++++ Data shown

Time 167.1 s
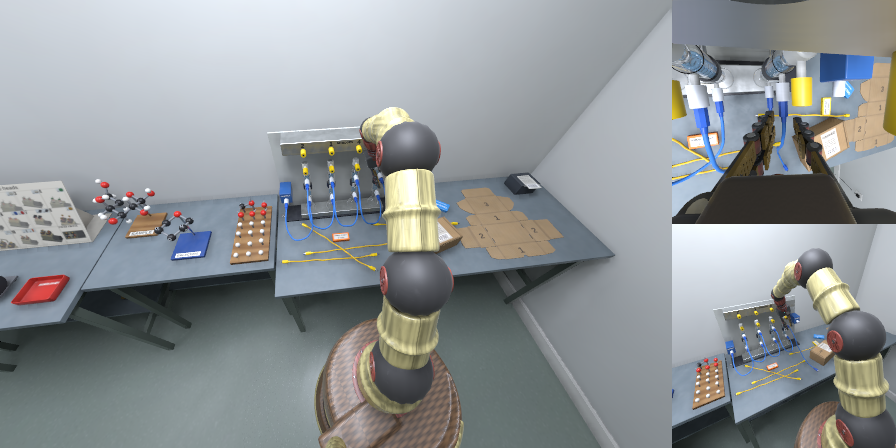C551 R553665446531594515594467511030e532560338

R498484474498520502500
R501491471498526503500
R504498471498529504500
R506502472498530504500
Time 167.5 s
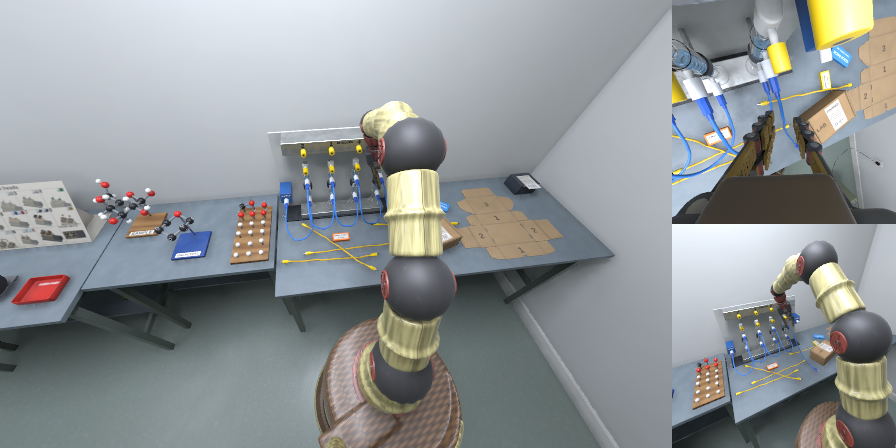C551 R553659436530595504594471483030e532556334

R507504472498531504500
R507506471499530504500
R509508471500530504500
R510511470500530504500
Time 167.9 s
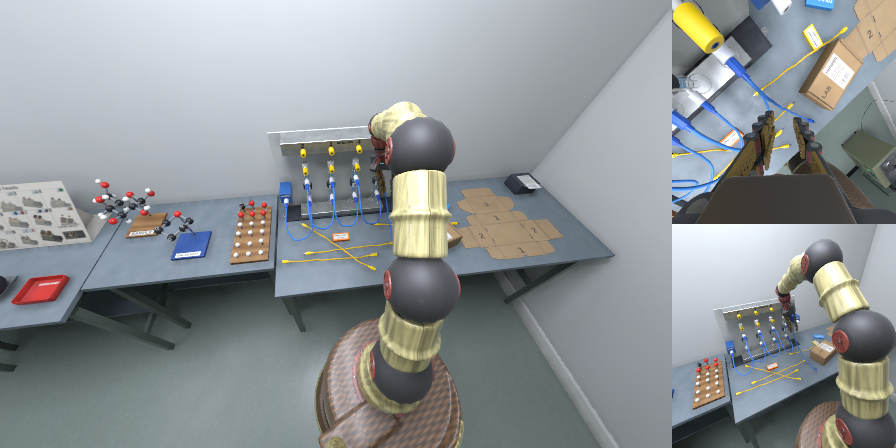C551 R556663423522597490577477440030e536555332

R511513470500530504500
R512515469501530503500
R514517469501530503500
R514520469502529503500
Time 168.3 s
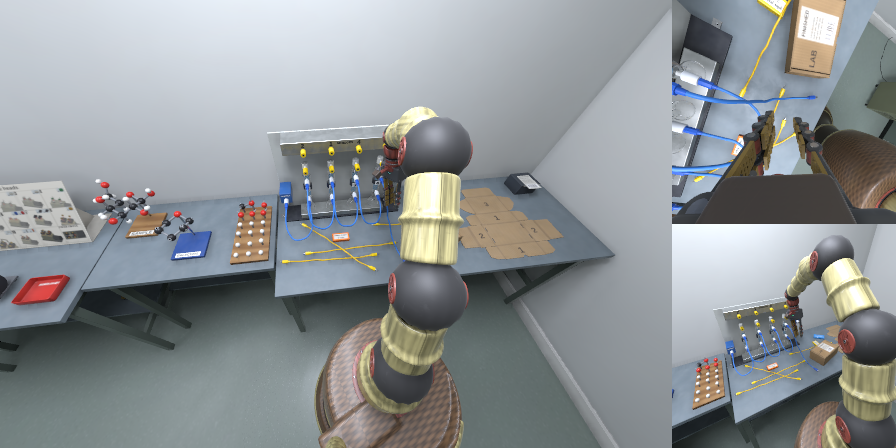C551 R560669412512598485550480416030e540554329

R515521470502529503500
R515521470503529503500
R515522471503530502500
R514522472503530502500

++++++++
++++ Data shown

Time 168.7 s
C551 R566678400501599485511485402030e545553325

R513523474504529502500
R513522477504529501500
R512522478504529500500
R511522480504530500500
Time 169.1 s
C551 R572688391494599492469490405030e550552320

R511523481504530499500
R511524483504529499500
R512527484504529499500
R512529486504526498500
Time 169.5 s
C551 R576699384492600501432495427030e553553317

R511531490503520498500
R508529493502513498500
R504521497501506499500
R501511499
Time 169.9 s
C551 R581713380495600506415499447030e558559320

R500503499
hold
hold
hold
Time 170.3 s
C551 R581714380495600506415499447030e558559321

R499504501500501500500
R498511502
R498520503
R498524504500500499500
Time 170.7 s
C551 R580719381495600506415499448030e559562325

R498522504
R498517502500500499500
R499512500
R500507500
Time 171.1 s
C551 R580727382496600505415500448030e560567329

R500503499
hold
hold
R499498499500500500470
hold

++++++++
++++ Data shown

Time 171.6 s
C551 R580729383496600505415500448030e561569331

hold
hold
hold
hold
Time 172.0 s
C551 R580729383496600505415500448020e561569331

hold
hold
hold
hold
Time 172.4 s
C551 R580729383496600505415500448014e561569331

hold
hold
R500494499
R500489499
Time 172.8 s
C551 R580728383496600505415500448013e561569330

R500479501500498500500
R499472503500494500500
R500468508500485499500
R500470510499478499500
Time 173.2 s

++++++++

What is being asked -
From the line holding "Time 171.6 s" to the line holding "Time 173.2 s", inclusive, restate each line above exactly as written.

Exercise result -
Time 171.6 s
C551 R580729383496600505415500448030e561569331

hold
hold
hold
hold
Time 172.0 s
C551 R580729383496600505415500448020e561569331

hold
hold
hold
hold
Time 172.4 s
C551 R580729383496600505415500448014e561569331

hold
hold
R500494499
R500489499
Time 172.8 s
C551 R580728383496600505415500448013e561569330

R500479501500498500500
R499472503500494500500
R500468508500485499500
R500470510499478499500
Time 173.2 s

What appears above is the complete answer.